L’animateur vedette d’ABC, Jimmy Kimmel, devrait conserver son poste malgré une nouvelle polémique déclenchée par une plaisanterie visant Melania Trump. Cette affaire relance le débat sur les doubles standards de la liberté d’expression au sein de l’industrie du divertissement.
Tout commence par une boutade où Jimmy Kimmel qualifie la première dame de « future veuve » (expectant widow). Si l’humour est par nature provocateur, cette remarque a suscité la colère du couple Trump, qui a ouvertement exigé le licenciement de l’animateur. Cependant, Kimmel ne compte ni reculer ni s’excuser.
« Ce n’était pas,ً absolument pas… »
Jimmy Kimmel, via Fox News
Malgré la virulence des critiques, la chaîne ABC semble privilégier le contenu anti-Trump de son animateur plutôt que la bienséance, laissant présager que Kimmel restera en place.
Cette situation met en lumière ce que certains qualifient d’hypocrisie systémique à Hollywood. Alors que Kimmel bénéficie du soutien de son réseau, d’autres figures du spectacle ont été sanctionnées pour des propos jugés problématiques, sans jamais recevoir la défense de leurs pairs ou de l’industrie.
Le cas de Gina Carano est emblématique. La star de The Mandalorian a été licenciée par Disney après avoir partagé un message prônant l’empathie, en faisant un parallèle avec les débuts du régime nazi. Bien que le procédé ait pu être jugé inélégant, Disney a maintenu son licenciement. Ce n’est qu’après une action en justice soutenue par Elon Musk que les deux parties sont parvenues à un accord.
Le même schéma s’est appliqué à Roseanne Barr en 2018. Suite à un tweet jugé cruel et à connotation raciale envers Valerie Jarrett, ancienne conseillère de Barack Obama, ABC a licencié l’actrice, repris le contrôle de sa série et supprimé son personnage. Malgré les excuses de Barr et les témoignages, comme celui de l’humoriste Norm Macdonald soulignant sa volonté d’embaucher des femmes issues de minorités, seul Jerry Seinfeld s’était alors dressé pour défendre son droit de ne pas être licenciée.

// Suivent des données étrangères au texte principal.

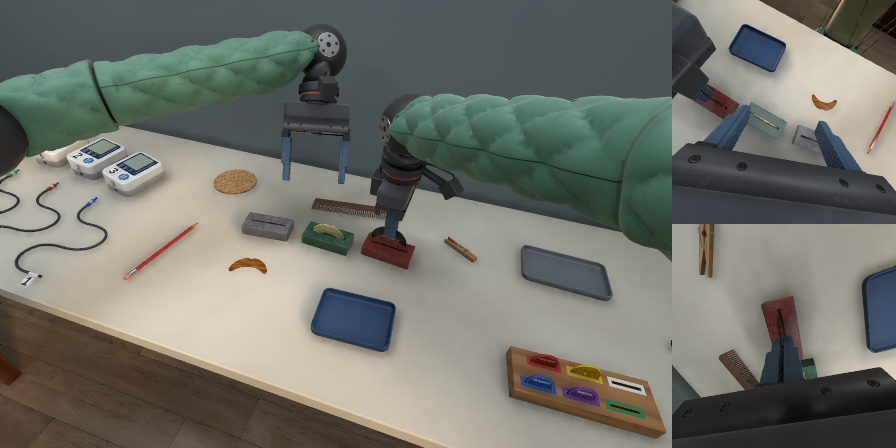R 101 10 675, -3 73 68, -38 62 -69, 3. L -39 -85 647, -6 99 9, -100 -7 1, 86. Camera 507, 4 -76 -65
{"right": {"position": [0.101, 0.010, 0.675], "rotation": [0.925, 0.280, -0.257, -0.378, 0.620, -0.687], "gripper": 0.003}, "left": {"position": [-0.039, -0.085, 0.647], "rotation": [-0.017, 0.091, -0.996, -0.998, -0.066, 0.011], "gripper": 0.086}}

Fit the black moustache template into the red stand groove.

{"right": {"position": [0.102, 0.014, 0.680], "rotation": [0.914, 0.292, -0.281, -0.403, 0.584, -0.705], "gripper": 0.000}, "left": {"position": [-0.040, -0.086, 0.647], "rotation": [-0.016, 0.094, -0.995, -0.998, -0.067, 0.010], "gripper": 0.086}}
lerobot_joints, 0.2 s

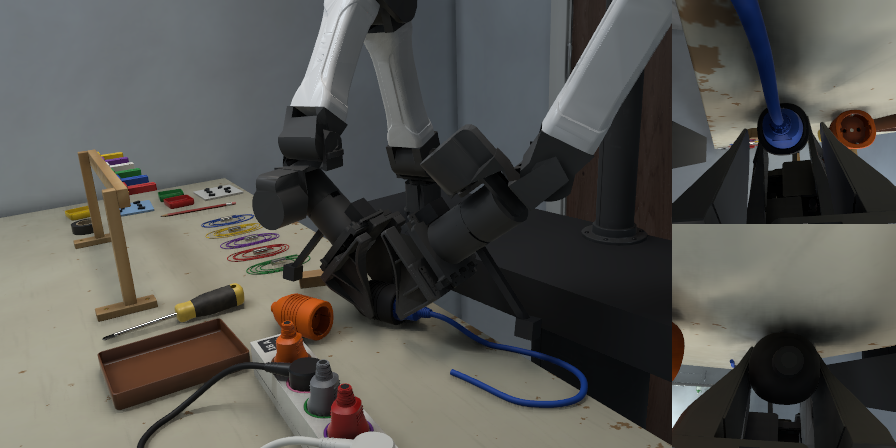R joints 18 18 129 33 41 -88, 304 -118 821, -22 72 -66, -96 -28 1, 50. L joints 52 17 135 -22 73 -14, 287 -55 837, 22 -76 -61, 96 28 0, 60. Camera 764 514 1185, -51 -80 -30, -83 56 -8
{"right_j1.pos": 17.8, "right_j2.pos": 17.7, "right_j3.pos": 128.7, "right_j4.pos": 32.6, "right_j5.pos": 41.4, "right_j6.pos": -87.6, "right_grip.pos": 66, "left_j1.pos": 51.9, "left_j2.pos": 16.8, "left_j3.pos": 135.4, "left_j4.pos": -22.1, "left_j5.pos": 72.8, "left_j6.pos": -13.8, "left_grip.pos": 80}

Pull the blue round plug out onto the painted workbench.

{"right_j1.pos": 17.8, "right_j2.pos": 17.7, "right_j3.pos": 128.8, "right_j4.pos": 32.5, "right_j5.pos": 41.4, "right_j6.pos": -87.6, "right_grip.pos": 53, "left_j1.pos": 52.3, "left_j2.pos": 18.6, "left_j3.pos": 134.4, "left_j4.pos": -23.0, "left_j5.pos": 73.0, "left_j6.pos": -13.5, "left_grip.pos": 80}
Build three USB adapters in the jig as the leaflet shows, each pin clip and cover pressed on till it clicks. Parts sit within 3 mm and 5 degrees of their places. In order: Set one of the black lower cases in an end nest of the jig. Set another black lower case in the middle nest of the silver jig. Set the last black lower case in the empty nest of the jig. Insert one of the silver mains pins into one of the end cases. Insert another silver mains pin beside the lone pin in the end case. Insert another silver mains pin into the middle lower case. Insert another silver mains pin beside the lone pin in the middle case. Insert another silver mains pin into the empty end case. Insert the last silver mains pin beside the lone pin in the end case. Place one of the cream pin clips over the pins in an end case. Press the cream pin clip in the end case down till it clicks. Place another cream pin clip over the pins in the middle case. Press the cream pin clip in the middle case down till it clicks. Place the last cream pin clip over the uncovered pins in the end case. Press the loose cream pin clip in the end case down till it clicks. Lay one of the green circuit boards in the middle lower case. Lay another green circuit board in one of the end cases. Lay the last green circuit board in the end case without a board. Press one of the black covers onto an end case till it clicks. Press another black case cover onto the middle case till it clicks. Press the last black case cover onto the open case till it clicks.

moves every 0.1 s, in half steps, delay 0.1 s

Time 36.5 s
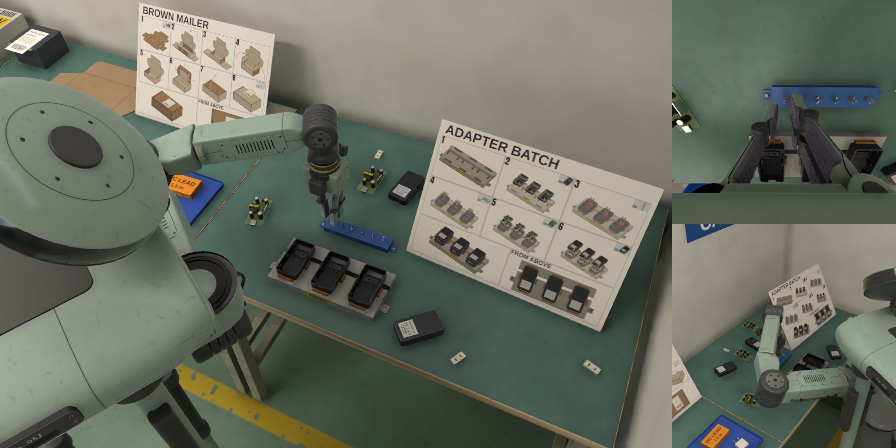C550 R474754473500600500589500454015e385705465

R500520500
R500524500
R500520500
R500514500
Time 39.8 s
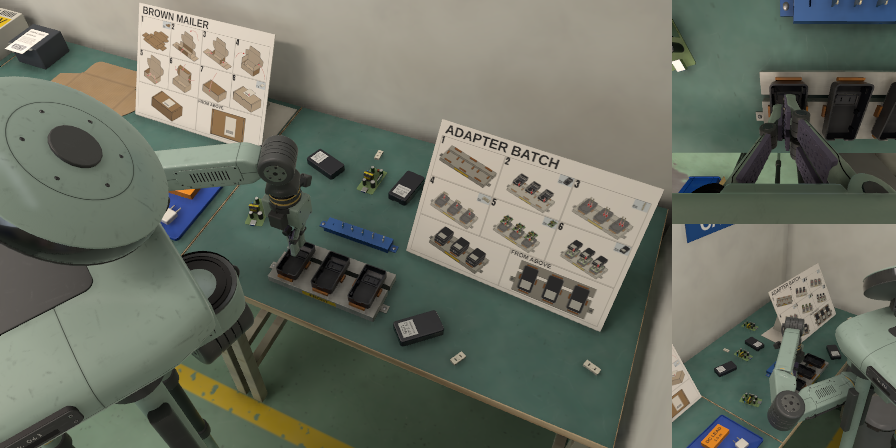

D’autres exemples illustrent cette tendance à la « cancel culture » :
- Shane Gillis : Recruté en 2019 par Saturday Night Live (SNL), il a été évincé par Lorne Michaels après la résurgence de blagues sur les Asiatiques. SNL a néanmoins reconnu son erreur plus tard en l’invitant à présenter l’émission à deux reprises.
- TBS : En 2016, la chaîne a dû s’excuser après avoir publié une vidéo comparant le rire d’Hillary Clinton à celui d’une hyène. L’humoriste Samantha Bee avait alors réagi en suggérant à la chaîne de « supprimer son compte ».
- Tuffy Gessling : Ce clown de rodéo a été banni à vie de sa discipline et attaqué par les médias après avoir porté un masque d’Obama et demandé à la foule si un taureau devait charger le président.
Cette liste s’allonge avec la démission forcée de Kevin Hart de la présentation des Oscars en raison de vieux sketchs sur les fils homosexuels, ou encore les pressions exercées pour faire taire Dave Chappelle après son spectacle Netflix de 2021, The Closer, centré sur l’humour transgenre.
Si licencier un humoriste pour une blague ratée ou offensante constitue un précédent dangereux, c’est surtout l’application sélective de ces sanctions qui soulève aujourd’hui la question de la cohérence des défenseurs de la liberté d’expression à Hollywood.